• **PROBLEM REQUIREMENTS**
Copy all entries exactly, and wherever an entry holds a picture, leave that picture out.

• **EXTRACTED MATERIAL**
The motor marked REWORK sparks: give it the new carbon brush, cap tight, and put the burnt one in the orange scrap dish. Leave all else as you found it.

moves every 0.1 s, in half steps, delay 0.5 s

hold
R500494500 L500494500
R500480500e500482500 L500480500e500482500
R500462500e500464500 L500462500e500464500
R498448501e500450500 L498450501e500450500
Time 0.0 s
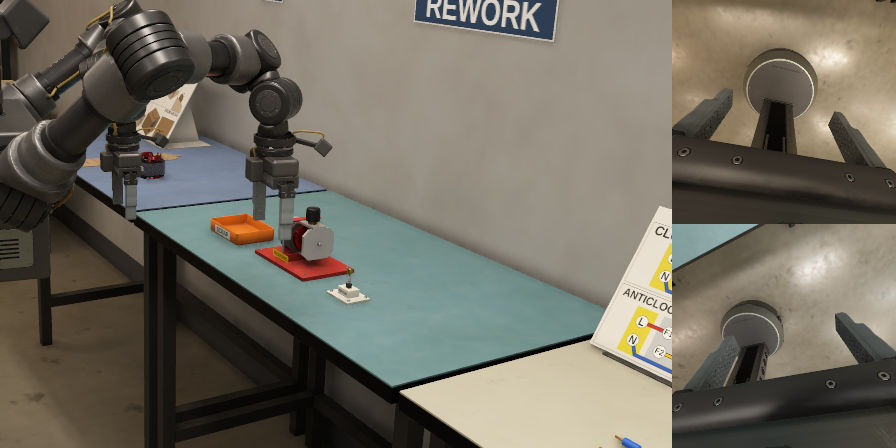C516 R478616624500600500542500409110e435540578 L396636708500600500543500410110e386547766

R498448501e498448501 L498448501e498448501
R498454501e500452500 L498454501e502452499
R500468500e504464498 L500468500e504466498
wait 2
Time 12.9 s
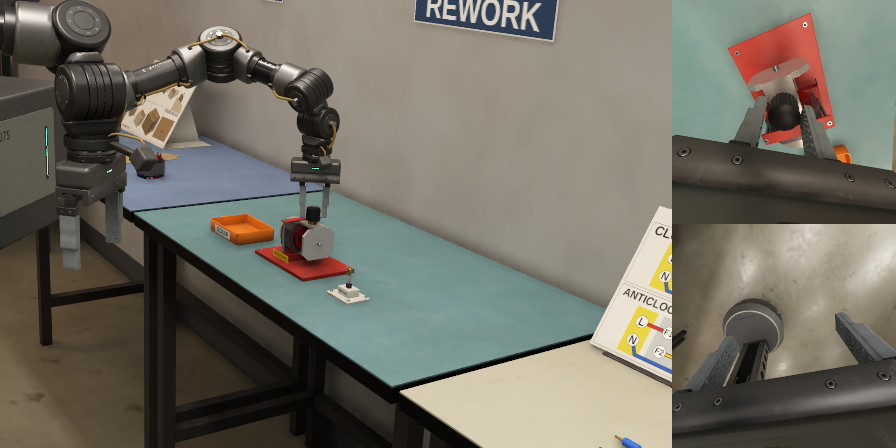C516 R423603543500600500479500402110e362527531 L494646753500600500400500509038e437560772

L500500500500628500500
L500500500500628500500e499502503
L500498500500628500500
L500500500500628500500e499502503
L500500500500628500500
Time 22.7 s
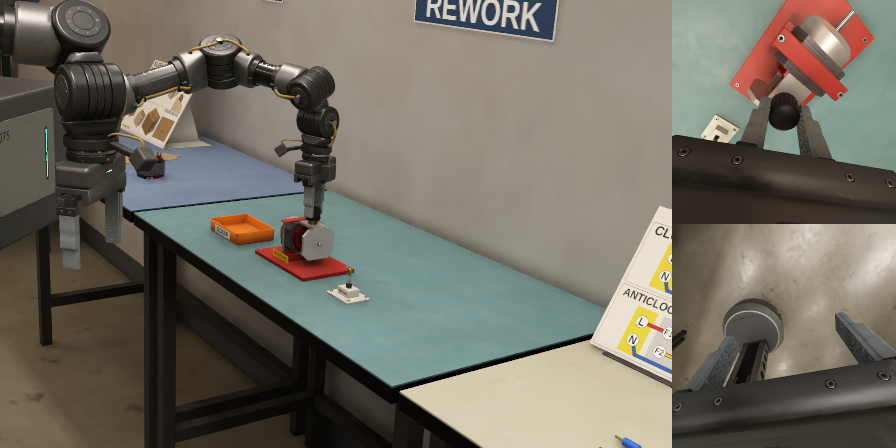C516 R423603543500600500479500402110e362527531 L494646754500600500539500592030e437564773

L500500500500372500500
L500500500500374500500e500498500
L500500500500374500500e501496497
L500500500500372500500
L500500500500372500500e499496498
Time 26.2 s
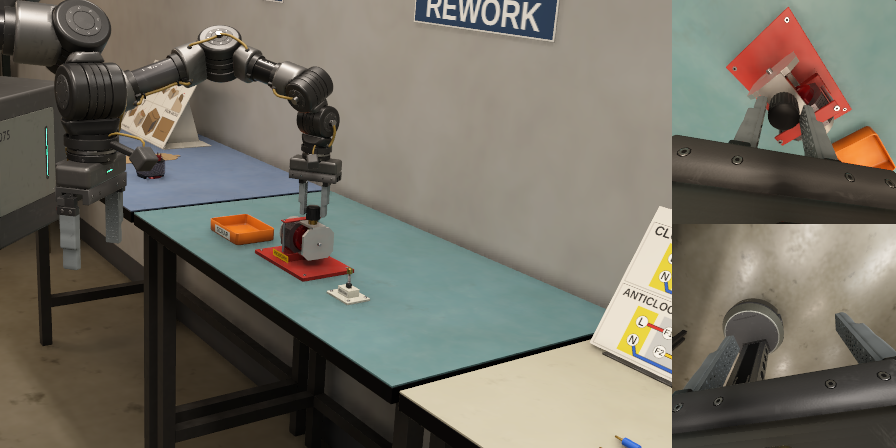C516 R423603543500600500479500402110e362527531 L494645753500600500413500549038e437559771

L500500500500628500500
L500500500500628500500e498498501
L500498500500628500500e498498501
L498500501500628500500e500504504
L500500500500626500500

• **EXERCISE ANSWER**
The motor marked REWORK sparks: give it the new carbon brush, cap tight, and put the burnt one in the orange scrap dish. Leave all else as you found it.

moves every 0.1 s, in half steps, delay 0.5 s

hold
R500494500 L500494500
R500480500e500482500 L500480500e500482500
R500462500e500464500 L500462500e500464500
R498448501e500450500 L498450501e500450500
Time 0.0 s
C516 R478616624500600500542500409110e435540578 L396636708500600500543500410110e386547766

R498448501e498448501 L498448501e498448501
R498454501e500452500 L498454501e502452499
R500468500e504464498 L500468500e504466498
wait 2
Time 12.9 s
C516 R423603543500600500479500402110e362527531 L494646753500600500400500509038e437560772

L500500500500628500500
L500500500500628500500e499502503
L500498500500628500500
L500500500500628500500e499502503
L500500500500628500500
Time 22.7 s
C516 R423603543500600500479500402110e362527531 L494646754500600500539500592030e437564773

L500500500500372500500
L500500500500374500500e500498500
L500500500500374500500e501496497
L500500500500372500500
L500500500500372500500e499496498
Time 26.2 s
C516 R423603543500600500479500402110e362527531 L494645753500600500413500549038e437559771

L500500500500628500500
L500500500500628500500e498498501
L500498500500628500500e498498501
L498500501500628500500e500504504
L500500500500626500500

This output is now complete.